1. Document your challenge in a well-defined SMART way. For example, Can we build an online golf lesson business that will generate $100m revenue within 5 years?

To create depth and structure, document a list of subsidiary questions:

  • What is the profile of our ideal or sweet spot prospects?
  • Where is our measurable value?
  • What makes us different from the competition?
  • What price might they pay?
  • What is the available market size?

Debate, prioritize and select the highest priority question with your team. Use as selection criteria the potential impact of learning and ease of testing. Also consider which question poses the biggest risk, if we get the answer wrong. Surface assumptions and guard against bias.
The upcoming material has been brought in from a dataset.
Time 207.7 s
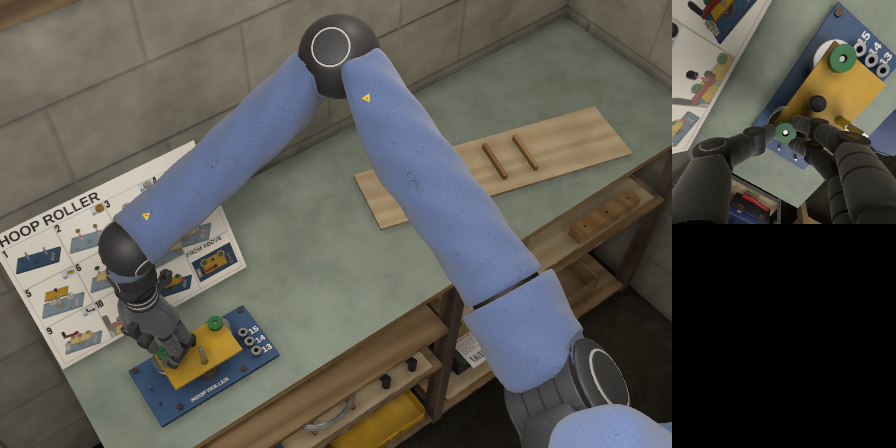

In our golf lesson example, our highest priority question was ‘what is the profile of our ideal prospects?’ as without clarity; all other questions and opinions appear flaky.
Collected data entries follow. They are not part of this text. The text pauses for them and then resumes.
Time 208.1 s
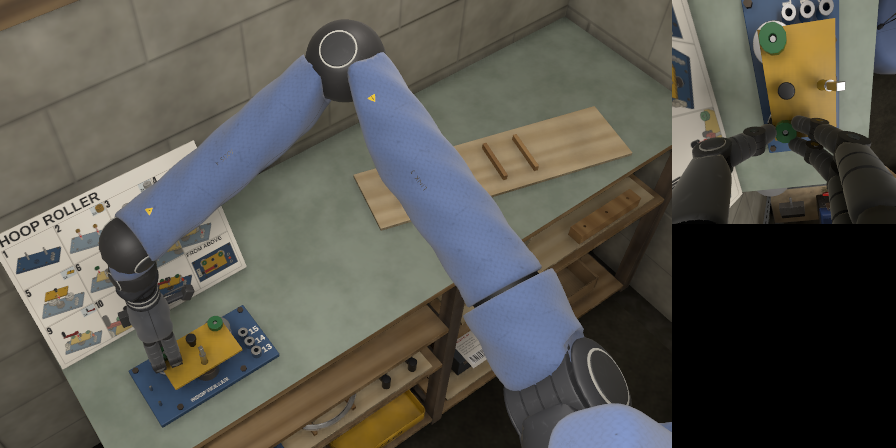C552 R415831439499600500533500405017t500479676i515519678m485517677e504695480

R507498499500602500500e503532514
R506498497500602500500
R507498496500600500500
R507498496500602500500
2. Focus analysis on highest priority question (‘what is the profile of our ideal prospects?’). This was converted into a rigorous and testable hypothesis statement, documented and agreed by the team as follows:

We believe that wealthy males over 50 in Augusta, Georgia, with a handicap over 24 will be interested in purchasing web-based custom designed golf lessons.

We will establish this by running a free ‘video lesson’ test on the Golfers Monthly website and expect to collect 500 valid email addresses, that meet our target profile, in one week.

The use of the term ‘we believe’ makes the hypothesis bold. It also has clear metrics, which can be used to prove it either right or wrong.

Good hypotheses provide learning in days and weeks, rather than months.

3. Use quick, dirty but disciplined experiments. The golf example evolved into a video that enticed golfers to take a ‘swing diagnostic survey’ and give their email details in exchange for targeted advice. This video was linked to selected golf websites. Other experiments could have been used to test the hypothesis e.g. interviews at a driving range.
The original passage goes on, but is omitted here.